Lots of people worry, but generalized anxiety disorder is a specific condition with particular diagnostic criteria. More likely than not, someone actually suffering from anxiety will not be relieved to see their stressors catalogued as a series of bullet-pointed quips. At worst, they may be discouraged from seeking help if they are led to believe their struggles are something ordinary that everyone suffers from. How can you know for sure whether you have anxiety after probing the possibility online?

Pharmaceutical companies certainly hope to persuade you.
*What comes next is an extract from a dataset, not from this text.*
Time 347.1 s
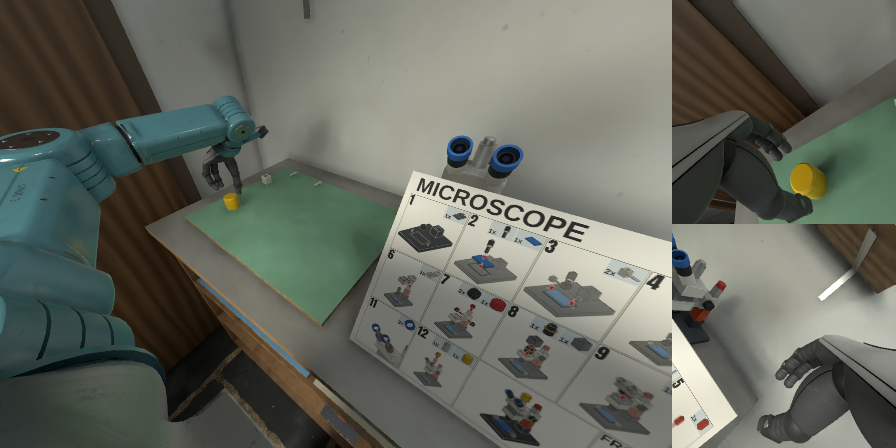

Self-diagnosis on sites like WebMD can drive drug-company profits, and the site is well supported by the industry's ad dollars, as Vox recently reported. Eli Lilly once went so far as to rig a WebMD quiz on depression to suggest that anyone who took it was at risk of major depression. The wide net cast by personality-based listicle content works similarly, generating undue concern in order to engage the widest possible audience.

Clickbait listicles on mental health contribute to a fun-house mirror of self-expression that sets us all at an introspective disadvantage. Reading up on conditions can prompt us to imagine that we are actually suffering from them: Who among us hasn’t become convinced a cough was a sign of a malignant lung tumor after searching WebMD? With mental illnesses, which may lack measurable or disprovable physiological symptoms, the access to diagnostic information online sets up a torturous feedback loop: the search for the source of our worries inevitably incites additional worries. Hypochondria, after all, means “illness anxiety,” and no one benefits from a world in which everyone is anxious about having anxiety.

You can be stressed about achieving all of your life goals and not have generalized anxiety disorder. You can enjoy watching Netflix alone and still be a little bit of an extrovert. It’s complex! You’re complex. But viral social media doesn’t thrive on such complexities. The more we try to capture ourselves in the confines of shareable parameters, the further away we get from understanding who we are.